I'm not ready for marriage. I don't know when I will be. Is it like a sudden change in a man? Does he feel the desperate need to start a family? Does he decide over the course of a serious relationship? How do women decide when to get married? Women are under more pressure to marry younger than men, I think. That is, if they want kids. I don't envy women for having kids. It seems like the roughest nine months of your life - not to mention the years of child-raising that follows. Marriage and kids is too real for me right now. It's too overwhelming, too permanent a lifestyle, which is why I'm not ready. It seems that once you have kids and get married - that's it, your life is set.
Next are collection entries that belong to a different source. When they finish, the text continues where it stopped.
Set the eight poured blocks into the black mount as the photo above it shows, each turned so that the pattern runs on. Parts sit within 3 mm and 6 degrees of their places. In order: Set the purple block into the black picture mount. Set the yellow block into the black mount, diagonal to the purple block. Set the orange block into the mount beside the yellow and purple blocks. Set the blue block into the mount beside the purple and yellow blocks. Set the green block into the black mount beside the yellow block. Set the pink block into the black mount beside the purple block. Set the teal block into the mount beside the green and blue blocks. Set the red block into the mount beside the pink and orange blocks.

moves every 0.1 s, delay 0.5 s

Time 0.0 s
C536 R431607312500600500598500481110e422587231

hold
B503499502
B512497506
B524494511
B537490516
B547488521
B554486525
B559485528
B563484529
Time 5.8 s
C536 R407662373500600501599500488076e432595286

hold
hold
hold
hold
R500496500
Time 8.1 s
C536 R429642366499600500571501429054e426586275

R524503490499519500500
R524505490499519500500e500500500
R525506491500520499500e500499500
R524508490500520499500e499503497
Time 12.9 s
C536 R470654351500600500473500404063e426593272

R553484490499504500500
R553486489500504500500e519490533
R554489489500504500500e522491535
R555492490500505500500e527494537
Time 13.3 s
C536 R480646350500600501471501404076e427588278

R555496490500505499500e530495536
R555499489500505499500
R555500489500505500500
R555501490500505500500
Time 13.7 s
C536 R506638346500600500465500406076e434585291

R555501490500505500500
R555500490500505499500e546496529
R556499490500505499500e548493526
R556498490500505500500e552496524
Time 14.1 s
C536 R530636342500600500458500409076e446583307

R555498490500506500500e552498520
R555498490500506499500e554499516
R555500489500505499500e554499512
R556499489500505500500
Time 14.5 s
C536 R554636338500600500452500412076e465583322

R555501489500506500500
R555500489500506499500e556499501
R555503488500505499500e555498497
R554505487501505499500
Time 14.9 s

And then things like divorce can mess everything up.

Once this day is over, it's one day closer to death. I'm not in a rush or anything, though. I just want to find something good in my life - something to hold on to.

The Things I dream about:
I dream about a healthy, loving marriage.
I dream about a high-paying career
I dream about a home - a lovely house in a quiet place
I dream about visiting cities - NY, SF, Chicago, Seattle, London, Paris - with my wife.
I dream about nights at home - my own home
I dream about when I'll meet my wife - will she be in one of my classes, a friend of a friend? Will I know right away? What will she look like?
I dream about the unerring self-assurance middle-age brings.
I dream about the future course of my life.
I dream about my death, and will I have resigned myself at it's moment? Will I be okay with my life to release it?
I dream about changing lives with writing. I dream about creating literature like Hemingway, Fitzgerald, Salinger.
I dream about a quiet, prosperous life.


If I had to describe how I felt right now, I'd say I felt: Okay with life.

6 comments:

  1. Whaaaat you've never had a sleepover???

    Will you post the lyrics to the songs you wrote? You don't have to if you don't want to, but I'd be interested to read them. Do you have like, a tune to them and stuff too? What instruments do you play? I remember you said you play drums, I think?

    I don't mean to sound like your mother or anything, but it's probably not good to hang around people who get drunk and high a lot.

    The colleges around here start in a couple weeks, and the high schools start this week. I don't know what you should do to fill the time.

    Marriage does seem like a lot of work. I texted with Tiffany (who just got married) and it doesn't seem like it's going that well...You'd think the first few months at least would be really good, or something.

    I suppose it's good to settle down eventually. But I think people like myself (and maybe you too) need to learn to enjoy our youth more. Like, we have no spouse, no kids, no house, nothing holding us down. So why are we so bored most of the time? We can do whatever we want! I need to work on having more fun.

    Ew literature.

    ReplyDelete
    Replies
    1. Nope.

      I don't have any music for them. Sorry, but I don't want to post them here because I'm afraid someone might see them and connect them to me. I know, I'm paranoid.

      I played saxophone for 5 years as a kid. I played drums in a band with the same friend for about two years. It was only a snare drum, a tom-tom, and a hi-hat, though.

      Yeah, probably not. I'm not too invested in them as friends.

      Your friend's situation is very sad if it's not going too well. I wonder what happens to make a marriage go badly.

      Yeah, that's part of the reason why I'm not ready to marry anytime soon.

      Delete
  2. It seems like you had a dream about the American dream.


    (And thank you so much for your comment, honestly thank you so much)

    ReplyDelete
    Replies
    1. Maybe it is. I kind of hope not.

      You're welcome!

      Delete
  3. Want to give me your number so we can continue our friendship?
    I assume you text...

    ReplyDelete
    Replies
    1. Check your email! I commented on your page.